Riyadh doesn’t feel like a city bracing for crisis.

Stuck in rush-hour traffic this week, it was easy to forget that the Gulf is in the middle of a conflict that has upended the world economy and the region’s own prospects. Malls are relatively busy. At one restaurant, a Western family sat at the next table. At another, it was a group of men from Qatar. Consumer spending has held up and inflation has barely budged, official data show. Bankers told me that money outflows have not been out of the ordinary.

That was the impression I left with after a week in Riyadh speaking with bankers, economists, and people familiar with the kingdom’s decision-making. A lot could still go wrong in the Iran war, but I’m more optimistic than I expected about how Saudi Arabia is navigating the war.

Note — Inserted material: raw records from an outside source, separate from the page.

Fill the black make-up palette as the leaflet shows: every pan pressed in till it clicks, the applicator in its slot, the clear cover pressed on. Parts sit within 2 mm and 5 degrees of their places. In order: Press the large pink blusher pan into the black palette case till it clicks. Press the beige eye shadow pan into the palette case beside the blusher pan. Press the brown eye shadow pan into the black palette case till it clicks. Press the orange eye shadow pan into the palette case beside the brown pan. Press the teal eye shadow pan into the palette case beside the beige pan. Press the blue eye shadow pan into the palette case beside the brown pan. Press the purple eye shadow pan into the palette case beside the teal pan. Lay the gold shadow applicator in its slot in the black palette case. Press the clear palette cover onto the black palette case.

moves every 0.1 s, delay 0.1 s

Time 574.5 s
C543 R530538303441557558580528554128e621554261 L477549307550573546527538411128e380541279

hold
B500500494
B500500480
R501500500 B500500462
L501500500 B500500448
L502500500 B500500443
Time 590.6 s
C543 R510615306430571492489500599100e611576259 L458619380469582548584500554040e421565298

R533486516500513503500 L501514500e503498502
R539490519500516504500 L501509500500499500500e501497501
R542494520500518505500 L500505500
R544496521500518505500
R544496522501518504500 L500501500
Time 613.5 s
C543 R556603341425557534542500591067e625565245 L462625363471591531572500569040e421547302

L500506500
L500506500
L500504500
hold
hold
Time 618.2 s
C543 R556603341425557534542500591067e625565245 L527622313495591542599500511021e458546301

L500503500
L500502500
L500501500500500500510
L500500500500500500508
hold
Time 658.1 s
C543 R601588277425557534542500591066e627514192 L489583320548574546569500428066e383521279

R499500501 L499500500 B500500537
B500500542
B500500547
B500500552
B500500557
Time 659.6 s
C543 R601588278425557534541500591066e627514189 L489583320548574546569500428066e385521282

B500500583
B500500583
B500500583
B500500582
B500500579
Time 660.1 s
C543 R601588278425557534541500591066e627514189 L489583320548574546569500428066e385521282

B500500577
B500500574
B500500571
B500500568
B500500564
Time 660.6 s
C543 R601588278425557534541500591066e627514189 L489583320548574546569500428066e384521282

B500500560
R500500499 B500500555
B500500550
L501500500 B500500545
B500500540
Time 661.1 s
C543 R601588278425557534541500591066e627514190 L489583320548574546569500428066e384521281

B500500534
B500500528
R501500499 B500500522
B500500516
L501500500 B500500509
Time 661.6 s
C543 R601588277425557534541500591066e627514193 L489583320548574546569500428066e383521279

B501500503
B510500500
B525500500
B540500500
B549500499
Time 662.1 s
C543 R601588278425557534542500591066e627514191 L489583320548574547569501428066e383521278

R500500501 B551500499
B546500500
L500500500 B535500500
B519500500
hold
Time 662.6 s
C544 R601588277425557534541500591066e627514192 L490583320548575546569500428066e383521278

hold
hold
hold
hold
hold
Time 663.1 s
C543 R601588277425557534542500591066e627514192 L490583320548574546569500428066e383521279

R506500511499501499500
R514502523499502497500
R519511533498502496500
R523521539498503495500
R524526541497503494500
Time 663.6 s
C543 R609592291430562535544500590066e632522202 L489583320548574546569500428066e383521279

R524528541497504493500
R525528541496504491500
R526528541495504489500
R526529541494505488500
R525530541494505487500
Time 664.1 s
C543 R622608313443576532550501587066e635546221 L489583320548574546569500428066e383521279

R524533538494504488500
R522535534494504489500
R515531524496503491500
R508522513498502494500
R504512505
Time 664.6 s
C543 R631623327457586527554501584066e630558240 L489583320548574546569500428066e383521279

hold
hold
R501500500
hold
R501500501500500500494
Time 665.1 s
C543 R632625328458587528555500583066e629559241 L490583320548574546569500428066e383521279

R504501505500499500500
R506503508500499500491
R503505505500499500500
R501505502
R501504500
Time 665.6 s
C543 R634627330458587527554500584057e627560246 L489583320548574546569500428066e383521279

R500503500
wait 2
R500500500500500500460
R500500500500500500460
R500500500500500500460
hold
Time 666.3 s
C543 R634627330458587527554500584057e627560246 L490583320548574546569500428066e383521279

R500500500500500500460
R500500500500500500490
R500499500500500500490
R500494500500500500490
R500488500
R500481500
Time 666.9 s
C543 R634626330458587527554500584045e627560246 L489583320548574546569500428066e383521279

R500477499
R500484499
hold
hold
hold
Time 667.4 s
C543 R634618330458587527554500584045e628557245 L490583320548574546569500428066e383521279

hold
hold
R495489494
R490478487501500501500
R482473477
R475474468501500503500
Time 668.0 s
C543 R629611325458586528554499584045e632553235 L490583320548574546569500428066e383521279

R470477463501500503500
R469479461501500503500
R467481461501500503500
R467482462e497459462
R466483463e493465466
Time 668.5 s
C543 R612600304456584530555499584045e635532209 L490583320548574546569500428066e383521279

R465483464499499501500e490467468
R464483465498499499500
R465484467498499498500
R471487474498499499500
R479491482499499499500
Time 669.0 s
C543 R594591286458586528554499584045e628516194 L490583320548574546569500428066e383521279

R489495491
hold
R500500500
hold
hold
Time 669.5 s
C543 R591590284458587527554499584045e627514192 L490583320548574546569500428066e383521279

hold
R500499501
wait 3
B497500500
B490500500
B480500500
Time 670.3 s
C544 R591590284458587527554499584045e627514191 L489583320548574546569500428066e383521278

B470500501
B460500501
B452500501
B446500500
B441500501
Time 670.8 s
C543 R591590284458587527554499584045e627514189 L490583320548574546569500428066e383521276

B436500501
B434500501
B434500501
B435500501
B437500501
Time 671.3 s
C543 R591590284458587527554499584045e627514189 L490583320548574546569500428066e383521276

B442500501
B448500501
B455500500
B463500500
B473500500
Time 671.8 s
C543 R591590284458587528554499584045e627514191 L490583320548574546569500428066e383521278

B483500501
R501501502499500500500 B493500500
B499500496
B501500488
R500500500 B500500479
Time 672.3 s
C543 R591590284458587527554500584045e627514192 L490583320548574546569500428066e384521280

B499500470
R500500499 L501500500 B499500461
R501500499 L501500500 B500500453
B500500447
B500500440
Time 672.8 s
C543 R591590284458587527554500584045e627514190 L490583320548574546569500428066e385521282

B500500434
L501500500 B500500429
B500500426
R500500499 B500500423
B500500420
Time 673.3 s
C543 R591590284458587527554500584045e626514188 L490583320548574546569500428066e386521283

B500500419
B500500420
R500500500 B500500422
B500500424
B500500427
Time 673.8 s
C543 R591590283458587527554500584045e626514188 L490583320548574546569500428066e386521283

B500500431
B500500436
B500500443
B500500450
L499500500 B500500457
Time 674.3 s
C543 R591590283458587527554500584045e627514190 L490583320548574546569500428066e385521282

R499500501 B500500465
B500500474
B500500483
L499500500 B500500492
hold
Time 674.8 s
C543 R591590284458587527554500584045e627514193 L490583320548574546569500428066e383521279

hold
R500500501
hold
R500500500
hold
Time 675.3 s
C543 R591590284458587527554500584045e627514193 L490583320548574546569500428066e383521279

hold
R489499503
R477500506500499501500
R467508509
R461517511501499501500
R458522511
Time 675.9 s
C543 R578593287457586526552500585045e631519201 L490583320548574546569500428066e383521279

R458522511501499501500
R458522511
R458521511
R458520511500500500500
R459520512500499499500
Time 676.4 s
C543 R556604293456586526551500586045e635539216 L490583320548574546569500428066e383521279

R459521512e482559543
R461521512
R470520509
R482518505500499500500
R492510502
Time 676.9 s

That resilience isn’t down to a single factor, though some are more important than others. A decade into Vision 2030, the Saudi economy is more diversified than in years past, but oil remains its key anchor. That’s why the kingdom’s ability to redirect the bulk of crude exports away from the Strait of Hormuz through the East-West pipeline has acted as a critical buffer — not just for its own economy, but for global markets. Authorities have also moved quickly to reinforce alternative supply routes through Red Sea ports, helping maintain the flow of goods into the kingdom and across parts of the Gulf.

That helps explain why downward revisions to Saudi growth outlook have been less pronounced than most Gulf economies. And despite limits to exports, higher oil prices are also working in Riyadh’s favor: The World Bank now expects Saudi Arabia’s budget deficit to narrow significantly to 3% of GDP this year.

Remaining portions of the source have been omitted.